Generating Mock Skeletons for Lightweight Web-Service Testing
Thilini Bhagya, Jens Dietrich, Hans Guesgen

TL;DR
This paper explores using Symbolic Machine Learning algorithms to automatically generate human-readable, customizable mock skeletons of HTTP services from network traffic, aiding testing when dependent services are unavailable.
Contribution
It introduces a novel approach to synthesize accurate, customizable mock skeletons of HTTP services using symbolic machine learning from network traffic recordings.
Findings
Mock skeletons are highly accurate in representing service responses.
Generated skeletons include human-readable logic for headers and status codes.

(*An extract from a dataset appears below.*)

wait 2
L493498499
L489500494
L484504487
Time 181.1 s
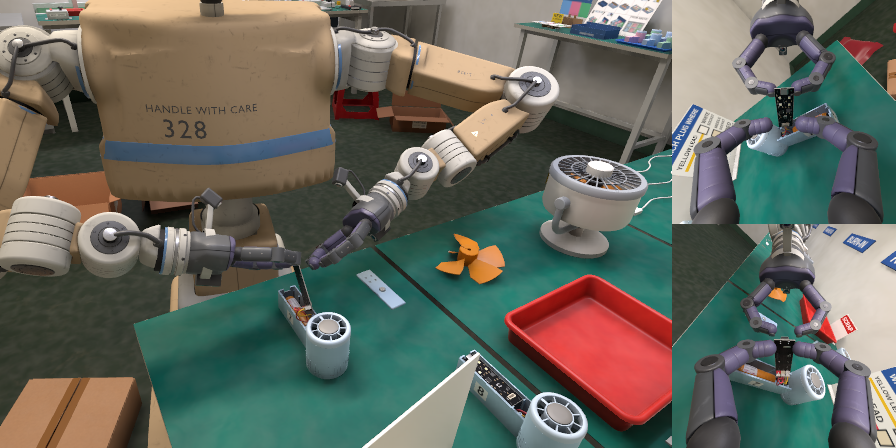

Approach facilitates testing without access to real dependent services.
Abstract
Modern application development allows applications to be composed using lightweight HTTP services. Testing such an application requires the availability of services that the application makes requests to. However, access to dependent services during testing may be restrained. Simulating the behaviour of such services is, therefore, useful to address their absence and move on application testing. This paper examines the appropriateness of Symbolic Machine Learning algorithms to automatically synthesise HTTP services' mock skeletons from network traffic recordings. These skeletons can then be customised to create mocks that can generate service responses suitable for testing. The mock skeletons have human-readable logic for key aspects of service responses, such as headers and status codes, and are highly accurate.